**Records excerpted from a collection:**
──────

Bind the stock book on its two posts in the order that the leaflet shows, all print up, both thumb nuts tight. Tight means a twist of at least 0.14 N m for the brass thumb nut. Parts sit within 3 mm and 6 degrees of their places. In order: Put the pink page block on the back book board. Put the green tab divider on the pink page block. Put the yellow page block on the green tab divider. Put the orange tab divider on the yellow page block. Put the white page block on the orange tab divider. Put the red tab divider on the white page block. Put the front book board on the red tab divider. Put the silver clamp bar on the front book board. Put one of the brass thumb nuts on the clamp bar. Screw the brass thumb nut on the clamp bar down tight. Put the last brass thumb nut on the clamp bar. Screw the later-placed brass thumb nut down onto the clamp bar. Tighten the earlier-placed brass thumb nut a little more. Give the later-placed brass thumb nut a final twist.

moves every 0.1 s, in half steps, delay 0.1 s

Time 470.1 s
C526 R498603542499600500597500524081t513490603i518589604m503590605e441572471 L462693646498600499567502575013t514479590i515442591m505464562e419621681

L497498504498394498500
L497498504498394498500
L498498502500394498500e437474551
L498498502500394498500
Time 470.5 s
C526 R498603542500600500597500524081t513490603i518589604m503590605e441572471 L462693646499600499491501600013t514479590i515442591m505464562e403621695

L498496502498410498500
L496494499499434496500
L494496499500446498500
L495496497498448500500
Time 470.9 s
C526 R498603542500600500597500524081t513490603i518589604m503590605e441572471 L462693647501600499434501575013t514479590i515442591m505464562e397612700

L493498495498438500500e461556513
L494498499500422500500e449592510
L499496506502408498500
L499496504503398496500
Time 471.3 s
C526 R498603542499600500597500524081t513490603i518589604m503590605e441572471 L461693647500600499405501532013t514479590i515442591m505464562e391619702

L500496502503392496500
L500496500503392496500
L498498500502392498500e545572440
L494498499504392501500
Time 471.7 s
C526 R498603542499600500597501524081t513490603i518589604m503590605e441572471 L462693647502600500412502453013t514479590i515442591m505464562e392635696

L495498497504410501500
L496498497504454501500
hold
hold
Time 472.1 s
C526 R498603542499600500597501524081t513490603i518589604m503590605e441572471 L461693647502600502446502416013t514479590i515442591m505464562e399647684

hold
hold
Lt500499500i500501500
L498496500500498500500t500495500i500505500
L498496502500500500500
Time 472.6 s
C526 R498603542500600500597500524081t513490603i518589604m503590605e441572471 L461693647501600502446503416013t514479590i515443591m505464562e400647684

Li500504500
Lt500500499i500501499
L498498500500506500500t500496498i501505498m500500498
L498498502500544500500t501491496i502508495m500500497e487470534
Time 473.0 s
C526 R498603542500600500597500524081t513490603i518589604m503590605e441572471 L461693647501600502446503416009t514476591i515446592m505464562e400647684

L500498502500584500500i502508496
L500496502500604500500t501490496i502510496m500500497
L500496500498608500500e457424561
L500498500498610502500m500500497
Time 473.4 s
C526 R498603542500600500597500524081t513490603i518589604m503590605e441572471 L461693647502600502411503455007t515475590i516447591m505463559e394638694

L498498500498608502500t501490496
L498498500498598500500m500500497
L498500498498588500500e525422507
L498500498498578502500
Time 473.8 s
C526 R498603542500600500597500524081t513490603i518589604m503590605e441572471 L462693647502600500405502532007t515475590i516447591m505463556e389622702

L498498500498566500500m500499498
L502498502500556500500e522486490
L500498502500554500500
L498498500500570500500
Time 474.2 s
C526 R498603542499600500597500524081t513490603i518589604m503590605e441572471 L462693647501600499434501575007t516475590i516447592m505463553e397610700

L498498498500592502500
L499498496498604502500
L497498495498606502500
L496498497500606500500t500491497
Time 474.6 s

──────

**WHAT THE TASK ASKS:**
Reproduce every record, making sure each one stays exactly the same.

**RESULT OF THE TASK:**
Bind the stock book on its two posts in the order that the leaflet shows, all print up, both thumb nuts tight. Tight means a twist of at least 0.14 N m for the brass thumb nut. Parts sit within 3 mm and 6 degrees of their places. In order: Put the pink page block on the back book board. Put the green tab divider on the pink page block. Put the yellow page block on the green tab divider. Put the orange tab divider on the yellow page block. Put the white page block on the orange tab divider. Put the red tab divider on the white page block. Put the front book board on the red tab divider. Put the silver clamp bar on the front book board. Put one of the brass thumb nuts on the clamp bar. Screw the brass thumb nut on the clamp bar down tight. Put the last brass thumb nut on the clamp bar. Screw the later-placed brass thumb nut down onto the clamp bar. Tighten the earlier-placed brass thumb nut a little more. Give the later-placed brass thumb nut a final twist.

moves every 0.1 s, in half steps, delay 0.1 s

Time 470.1 s
C526 R498603542499600500597500524081t513490603i518589604m503590605e441572471 L462693646498600499567502575013t514479590i515442591m505464562e419621681

L497498504498394498500
L497498504498394498500
L498498502500394498500e437474551
L498498502500394498500
Time 470.5 s
C526 R498603542500600500597500524081t513490603i518589604m503590605e441572471 L462693646499600499491501600013t514479590i515442591m505464562e403621695

L498496502498410498500
L496494499499434496500
L494496499500446498500
L495496497498448500500
Time 470.9 s
C526 R498603542500600500597500524081t513490603i518589604m503590605e441572471 L462693647501600499434501575013t514479590i515442591m505464562e397612700

L493498495498438500500e461556513
L494498499500422500500e449592510
L499496506502408498500
L499496504503398496500
Time 471.3 s
C526 R498603542499600500597500524081t513490603i518589604m503590605e441572471 L461693647500600499405501532013t514479590i515442591m505464562e391619702

L500496502503392496500
L500496500503392496500
L498498500502392498500e545572440
L494498499504392501500
Time 471.7 s
C526 R498603542499600500597501524081t513490603i518589604m503590605e441572471 L462693647502600500412502453013t514479590i515442591m505464562e392635696

L495498497504410501500
L496498497504454501500
hold
hold
Time 472.1 s
C526 R498603542499600500597501524081t513490603i518589604m503590605e441572471 L461693647502600502446502416013t514479590i515442591m505464562e399647684

hold
hold
Lt500499500i500501500
L498496500500498500500t500495500i500505500
L498496502500500500500
Time 472.6 s
C526 R498603542500600500597500524081t513490603i518589604m503590605e441572471 L461693647501600502446503416013t514479590i515443591m505464562e400647684

Li500504500
Lt500500499i500501499
L498498500500506500500t500496498i501505498m500500498
L498498502500544500500t501491496i502508495m500500497e487470534
Time 473.0 s
C526 R498603542500600500597500524081t513490603i518589604m503590605e441572471 L461693647501600502446503416009t514476591i515446592m505464562e400647684

L500498502500584500500i502508496
L500496502500604500500t501490496i502510496m500500497
L500496500498608500500e457424561
L500498500498610502500m500500497
Time 473.4 s
C526 R498603542500600500597500524081t513490603i518589604m503590605e441572471 L461693647502600502411503455007t515475590i516447591m505463559e394638694

L498498500498608502500t501490496
L498498500498598500500m500500497
L498500498498588500500e525422507
L498500498498578502500
Time 473.8 s
C526 R498603542500600500597500524081t513490603i518589604m503590605e441572471 L462693647502600500405502532007t515475590i516447591m505463556e389622702

L498498500498566500500m500499498
L502498502500556500500e522486490
L500498502500554500500
L498498500500570500500
Time 474.2 s
C526 R498603542499600500597500524081t513490603i518589604m503590605e441572471 L462693647501600499434501575007t516475590i516447592m505463553e397610700

L498498498500592502500
L499498496498604502500
L497498495498606502500
L496498497500606500500t500491497
Time 474.6 s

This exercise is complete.